La aplicación bien fundamentada de la legislación vigente a los golpistas catalanes representará un eficaz aviso de navegantes para futuros transgresores
Una idea perversa, recurrentemente esgrimida por los separatistas, es la de que la democracia debe prevalecer sobre la ley, despreciando la rotunda verdad de que democracia y ley son consustanciales porque sin respeto a la ley no hay democracia. Los clásicos del liberalismo hace siglos que nos advirtieron que la tiranía de la mayoría puede ser tan ilegítima y dañina como la autoridad represiva y dictatorial de un solo hombre, pero esta saludable tesis ha merecido y merece el desprecio de los secesionistas catalanes, que se empecinan en trastocar la escala de valores propia de la auténtica democracia, en la que la regla de la mayoría es un elemento esencial, pero no menos definitorio que el respeto a los derechos de las minorías o que el rule of law.
Por consiguiente, la calificación penal que merezcan los actos de los doce acusados en el llamado juicio del 1-O y las sanciones que se les impongan, aunque no deben ensuciarse de contaminantes políticos, sí tendrán serios e indudables efectos en el campo político.

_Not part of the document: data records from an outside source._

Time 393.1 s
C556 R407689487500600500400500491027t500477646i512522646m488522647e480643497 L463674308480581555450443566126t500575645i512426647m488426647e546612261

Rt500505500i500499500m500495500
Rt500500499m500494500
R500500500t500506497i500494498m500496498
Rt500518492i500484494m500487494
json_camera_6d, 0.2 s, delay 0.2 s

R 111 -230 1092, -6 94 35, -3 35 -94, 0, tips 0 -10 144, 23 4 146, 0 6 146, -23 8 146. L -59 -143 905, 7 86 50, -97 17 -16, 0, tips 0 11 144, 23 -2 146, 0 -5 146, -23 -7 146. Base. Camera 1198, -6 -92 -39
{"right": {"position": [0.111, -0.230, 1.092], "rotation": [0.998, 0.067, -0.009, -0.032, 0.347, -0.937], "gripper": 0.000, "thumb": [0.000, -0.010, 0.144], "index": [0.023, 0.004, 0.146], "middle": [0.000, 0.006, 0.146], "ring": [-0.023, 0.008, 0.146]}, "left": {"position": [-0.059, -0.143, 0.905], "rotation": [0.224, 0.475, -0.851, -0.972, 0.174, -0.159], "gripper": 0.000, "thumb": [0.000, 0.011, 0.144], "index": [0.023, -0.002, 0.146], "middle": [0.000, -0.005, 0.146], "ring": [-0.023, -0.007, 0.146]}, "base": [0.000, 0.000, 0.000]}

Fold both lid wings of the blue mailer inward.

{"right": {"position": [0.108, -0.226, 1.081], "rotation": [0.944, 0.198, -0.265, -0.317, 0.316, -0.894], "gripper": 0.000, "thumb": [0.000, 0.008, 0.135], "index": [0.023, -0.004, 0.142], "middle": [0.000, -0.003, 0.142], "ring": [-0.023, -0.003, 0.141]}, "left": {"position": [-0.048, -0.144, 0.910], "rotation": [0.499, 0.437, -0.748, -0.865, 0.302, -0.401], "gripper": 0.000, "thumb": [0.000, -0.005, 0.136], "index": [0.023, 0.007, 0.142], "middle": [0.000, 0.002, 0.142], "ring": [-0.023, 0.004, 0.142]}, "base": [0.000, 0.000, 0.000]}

Al igual que la ilegalización de Herri Batasuna fue en su día una excelente terapia para la patología asesina etarra sin que se produjera para nada la catástrofe que algunos agoreros habían predicho, la aplicación rigurosa y bien fundamentada de la legislación vigente a los golpistas catalanes representará un eficaz aviso de navegantes para futuros transgresores, fortalecerá notablemente nuestro sistema democrático y devolverá la moral a una sociedad demasiado sacudida en los últimos tiempos por un relativismo ético degradante y desorientador. Si este fuese el desenlace de este drama grotesco nos podríamos dar por satisfechos y en este contexto reconfortante no habría error más garrafal por parte del Gobierno que invalidar mediante un indulto la mano correctora de la justicia. Una tropelía de esta magnitud liquidaría la obra de la Transición y abriría la puerta de nuevo a los viejos demonios que habíamos creído conjurar para siempre.